We've all been there, preparing for an earnings call and needing to better understand the business drivers, the non-recurring one-offs, needing to pick up the phone and call a business leader to really understand what happened in the quarter. But what about the other way around? The more available you make yourself to business leaders: to share the external view of their business, to help them understand the relative value vs. other parts of the business, to provide some competitive analysis, to suggest messaging and a way they can talk about what they've done - the more you'll gain the trust of business leaders. Soon, they will be calling you before they make large strategic decisions, launch new products, alter pricing. Your perspective can help them be more successful, and their trust in you can solidify a seat for IR at the strategic table.


  1. Get the buy-in of your C-suite.


    Fortunately for you, you're a professional at articulating value propositions and you're going to use these skills to convince your CFO, COO and CEO that this "strategy" - IR as a strategic function - will deliver better financial results for the company.


    One of the most important jobs of a CEO is to ensure their leadership team is delivering.

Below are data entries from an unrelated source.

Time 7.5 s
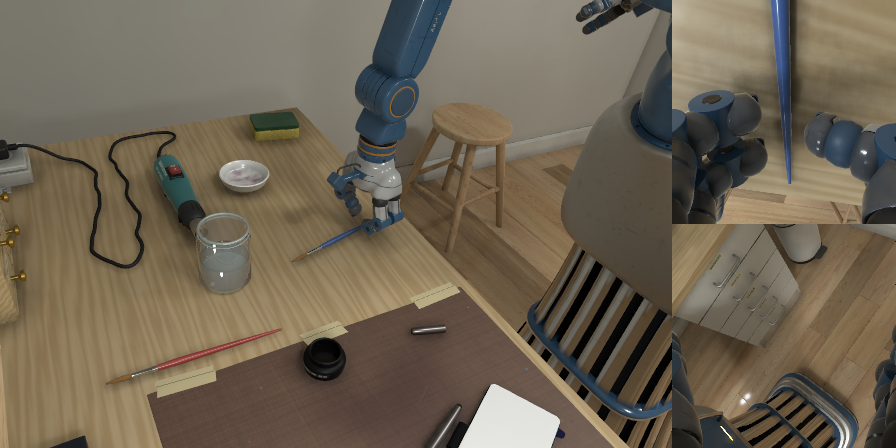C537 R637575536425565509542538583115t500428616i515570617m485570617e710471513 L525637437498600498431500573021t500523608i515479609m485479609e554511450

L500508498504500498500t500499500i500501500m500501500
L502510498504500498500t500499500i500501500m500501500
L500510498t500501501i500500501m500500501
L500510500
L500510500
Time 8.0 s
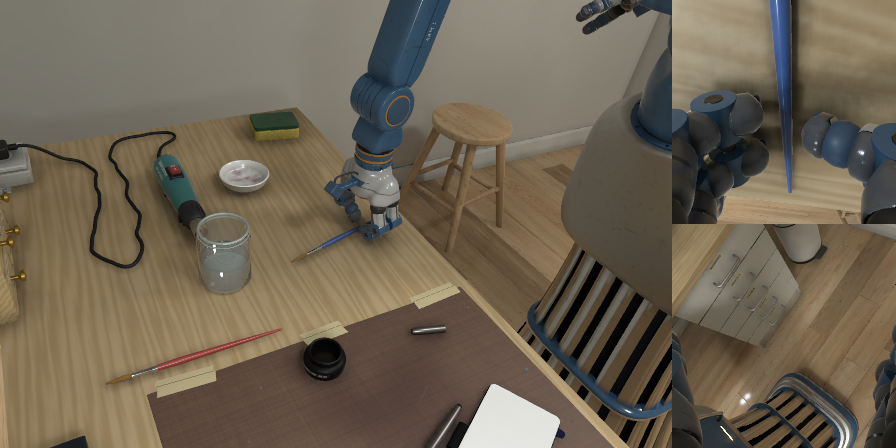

There are quarterly business reviews that hold leaders accountable to internal teams, and external earnings calls put CEOs and CFOs in the hot seat, but including a broader bench of business leaders in IR events can help create accountability of these leaders not only internally, but to external counterparts. This also prepares these leaders to step into C-suite roles later on. Investor Days are a great way to serve a dual purpose: encourage business leaders to work on "external-ready" strategies and create opportunities for the C-suite to hold leaders accountable.

    Ultimately, running IR as a strategic function will require advocating for more headcount, which can be hard when you're not a revenue-generating function. But just because you're not a revenue-generating function, doesn't mean you're not a value-creation function.


A strategic IR team can differentiate a company relative to its peers, help your firm garner a premium valuation, and position you and your team members to take on many different strategic roles later on. BlackRock's market cap increased from $35 billion to $150 billion during my tenure in IR. A lot of that was driven by growth in the business, but the role that IR played definitely bolstered it.